白:だって、悔しいじゃないか。魔法を使っていないということは、あの手品は、他のサーカス芸と同様に、練習さえすれば習得できる技術ということになるだろう?何としてでも、それを理解したかったんだ。


─しかし、ただタネを知るだけであれば、他の選択肢もあったのではないですか?

白:いや、なかったよ。一応その団員が所属していたピリオドサーカス団を訪ねてみたこともあるんだけど、その時には、そこは既に潰れていたんだ。


─やはり、団員に異世界転生者がいたために?

白:風評被害、というのは当時からあったからね。さっきも言ったけど、転生者による反政府活動がそこそこ活発だったこともあって、今よりもさらに転生者に対する風当たりはきつかったよ。


─そうだったんですか。

白:まあ、そもそもにして、その団員は、さすがに自分の持つ技術が、この世界にはないものだと気が付いていたらしくてね。親しい人間にもタネを漏らしていなかったらしいから、仮にサーカス団が存在していたとしても、満足のいく答えは得られなかっただろうけど。


─そのことから、気になる手品のタネを知るためには、転生局に入るしかない、となったんですね。

白:うん、異世界由来の技術に関する資料は、「禁忌技術」として転生局に押収されるからね。その団員の持っていた資料──要するにネタ帳を見れば答えを得られる。となれば、それを見るには入るしかないっていう思考回路。
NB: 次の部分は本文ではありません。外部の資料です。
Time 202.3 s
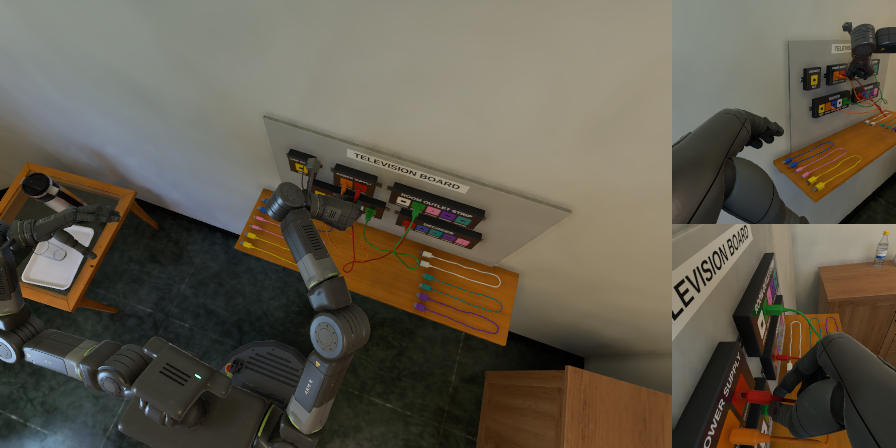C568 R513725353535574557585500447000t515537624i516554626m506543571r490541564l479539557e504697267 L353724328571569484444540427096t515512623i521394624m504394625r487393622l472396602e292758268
─失礼ながら、歴代の転生局職員の中で、同様の理由で入局された方は、存在されるのでしょうか。

白:さすがにいないよ(笑)。入局した時には局長は代変わりして、今の局長になっていたんだけど、あの人すら面食らっていたんだから。

─鏖殺に、失礼、局長もさぞ驚かれたでしょうね。


─ちなみに、懸案の手品のタネについては、結局のところ分かったんですか?

白:ああ、理解できたよ。幸いにしてストレートに一等国家試験に受かったから、研修中に見せてもらったんだ。えーとね(自身のポケットをまさぐる)、ここに、君が会った時に渡してきた名刺がある。


─はい。

白:それを、こう……破る(実際に記者の目前でそれを引き裂く)。


─紙屑のようになりましたね。

白:じゃあ(指を鳴らす)、君の胸ポケットを見てごらん。


─え……。名刺が、ある!なんで?さっきまでなかったのに!?

白:まあ、こんな感じだよ。練習すれば君だってできる。


─すごいですね……。

白:もし何かの理由で転生局を首になったら、これを使ってマジシャンとして生きていこうかな(笑)。タネもセットで売り付けたら、ちょっとした金持ちになれるかもしれないし。


─……今の発言は編集で消しておきます。禁忌技術の内容を売ることを示唆するのは、さすがに……。

白:別に構わないと思うんだけどなあ。